July 21, 2003

THE TRAUMA OF TAKING AWAY THE KEYS

Katie is looking her most intently journalistic as she questions a representative of AARP about problems with older drivers, in the aftermath of that elderly man killing ten folks as he plowed his car into a crowded market.

“How does the family deal with the most painful issue, not allowing father or mother to drive anymore?” Katie asks.

The AARP-person acknowledges the trauma. As Katie nods her polite, tentative professional nod, the woman dryly suggests that this might be better accomplished by asking “someone more detached and objective, like a therapist, doctor or family clergyman” to break the news.

People who have not yet faced that daunting prospect might actually think that is a good idea, if not an easy out. Children of aging parents, like my kids, who know the eventuality they are facing, might still think it is a decent alternative, but may feel a creeping edge of skepticism, as the advice grates against a higher filial instinct.

And then there are the people who have themselves been obliged to take away the keys, face the trauma, recognize its necessity, yet still struggle with the guilt.

I am one such person.

My dad’s descent into senile dementia came in jagged steps, not a smooth slope. Tragically ironic, but one could chronicle those jagged steps by the evidence he left in their wake: He would work daily on his stamp collection, until one day he simply stopped, catalogues lying open, tweezers, stamps, hinges, all left in place from the day before. Likewise, his photography, his crosswords, his newspapers and magazines, his inability to answer the phone, pay the bills or even click the TV remote.

I, who was obliged to move back home to care for him and my mom, died a thousand deaths while clearing a small space for myself in the den. I asked his permission and removed some of his long-abandoned photographic equipment. But, his confusion still beckoned him to repeatedly demand, “Where are you taking that?” I would explain it to him ad infinitum, but nothing satisfied him nor assuaged my guilt.

All this, of course, came in tandem with taking away his car keys. The car went to my son, but each day my dad would ask, “Where is the car? We have to go shopping!” I would repeat as compassionately as I could, “Joey has it. I’ll do the shopping.” Each exchange stabbed me in the ribcage and forced a little more life out of my collapsing lungs.
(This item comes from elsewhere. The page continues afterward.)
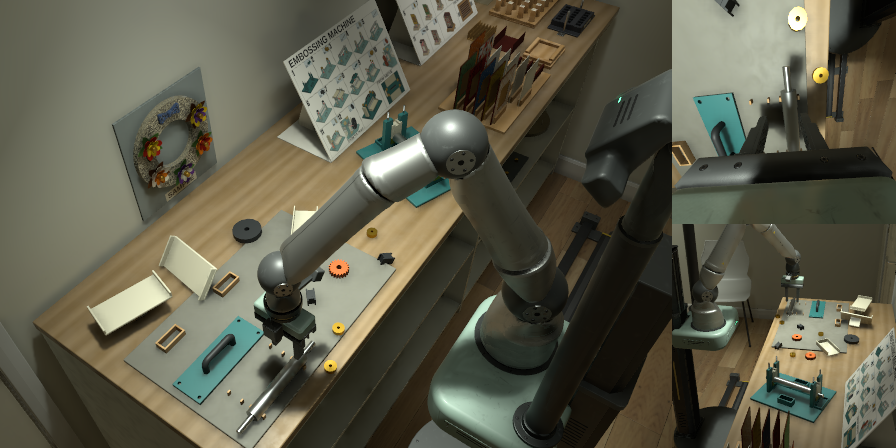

All of us who have been there grieve and torture ourselves 10,000 times, not over the rationality of protecting our parent and the public, but over the irrational feeling that we are doing some evil by denigrating a parent’s independence and ability to make responsible decisions. The torment we feel is about being the reluctant catalyst for a journey on the road from which there is no return. The pain is about losing any last pretensions of our own fleeting youth. The trauma is about a little part of us dying, and dying again, with each bit of mortality that we acknowledge in our mom or dad. The heartache is about the futility of yearning for the momma and poppa who enveloped us in their all-protective arms when they and we were young. The grief is about being orphaned while our parents are still clinging to life.

Yet, I believe that any one of us who has faced the trauma would tell you that s/he would not have done it any other way. We would not plead or even infer our martyrdom. We would tell you, however, that we did not abrogate our responsibility to our parents’ safety and wellbeing – that we for a moment sublimated our own grief to face the pain it sometimes takes to care for those who have given us life. We would tell you that, for all the self-recrimination, the thought of some indifferent surrogate letting us off the hook would be even more grievous.
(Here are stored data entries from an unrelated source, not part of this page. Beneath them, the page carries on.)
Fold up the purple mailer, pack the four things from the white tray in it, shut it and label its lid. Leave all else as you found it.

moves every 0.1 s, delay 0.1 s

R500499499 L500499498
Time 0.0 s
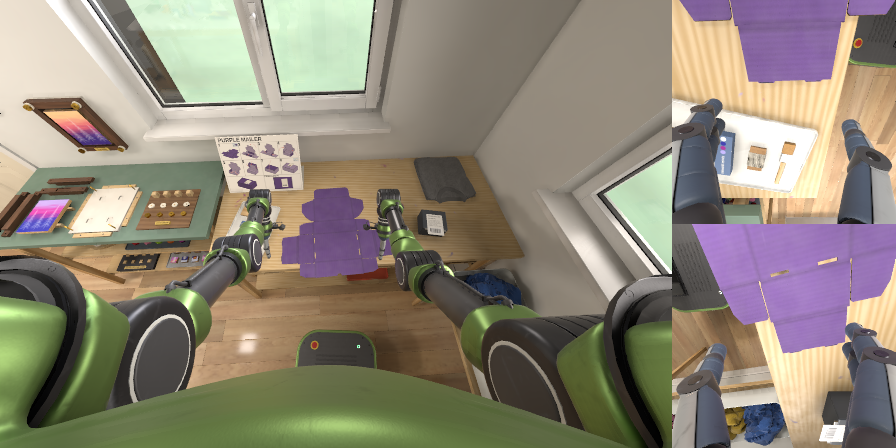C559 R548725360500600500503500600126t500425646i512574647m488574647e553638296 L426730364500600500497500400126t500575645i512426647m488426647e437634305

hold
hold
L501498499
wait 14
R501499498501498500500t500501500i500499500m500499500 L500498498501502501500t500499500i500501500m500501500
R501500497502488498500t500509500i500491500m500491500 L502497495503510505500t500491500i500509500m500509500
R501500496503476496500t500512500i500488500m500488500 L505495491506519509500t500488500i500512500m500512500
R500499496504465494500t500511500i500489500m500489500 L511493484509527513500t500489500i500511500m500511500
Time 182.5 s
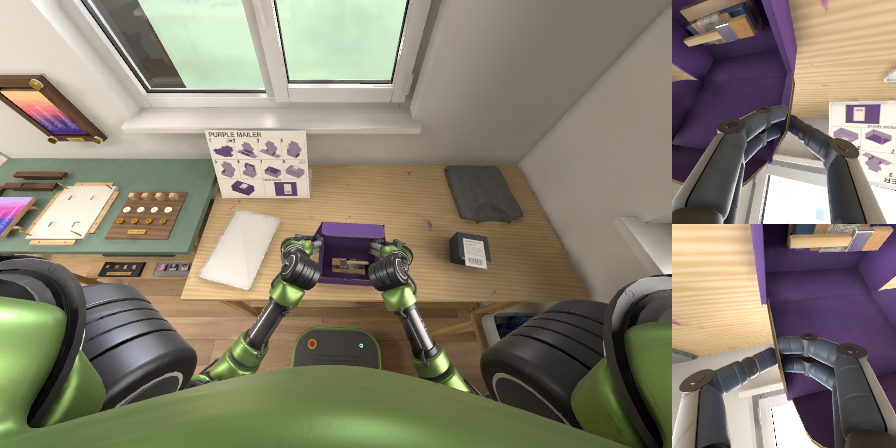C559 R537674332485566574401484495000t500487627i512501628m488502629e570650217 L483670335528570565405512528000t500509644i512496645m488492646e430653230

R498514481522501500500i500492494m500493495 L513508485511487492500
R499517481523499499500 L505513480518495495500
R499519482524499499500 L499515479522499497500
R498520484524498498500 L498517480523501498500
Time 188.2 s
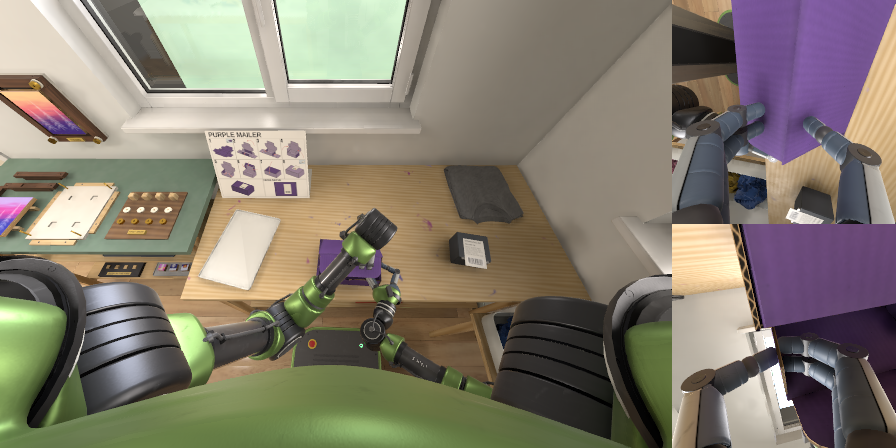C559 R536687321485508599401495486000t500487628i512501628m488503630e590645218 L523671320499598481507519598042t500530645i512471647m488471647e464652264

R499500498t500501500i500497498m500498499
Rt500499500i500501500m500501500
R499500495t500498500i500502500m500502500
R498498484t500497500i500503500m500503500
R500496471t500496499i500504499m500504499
We would tell you that deluding ones self into believing that s/he has “gotten off the hook” is likely to eventually bring even greater intrapsychic torment than facing the responsibility to ones parents personally and forthrightly. My guess is that, despite the AARP’s assertion, any honorable therapist, doctor or clergyman would tell you the same, not be co-opted into absolving a child of a painful mission that s/he alone must accomplish. Finally, we would tell you that the pain we withstood, and that torments us even now, was still the highest articulation of our love.

I pray that my own children will remember the responsibility that I awkwardly took, and the grief that I suffered, in acknowledging that my dad’s vitality had dimmed and that it would return no more. So may it be with your kids. Perhaps they will realize that the fullness of life is messy and not without its price, and that it cannot be sanitized by a gloved surrogate-for-rent and hermetically sealed in a zip-lock bag.

Let them at least know while we are still of sound mind that they have our blessing to take away our keys, literally and figuratively, when we can no longer safely drive our own lives. Let them at least know that the love we show them now might eventually counterbalance the trepidation and guilt that might confront them later. Let them at least know that we love them and know that they love us.

Somehow, I believe that if we give them the message, they will get the message.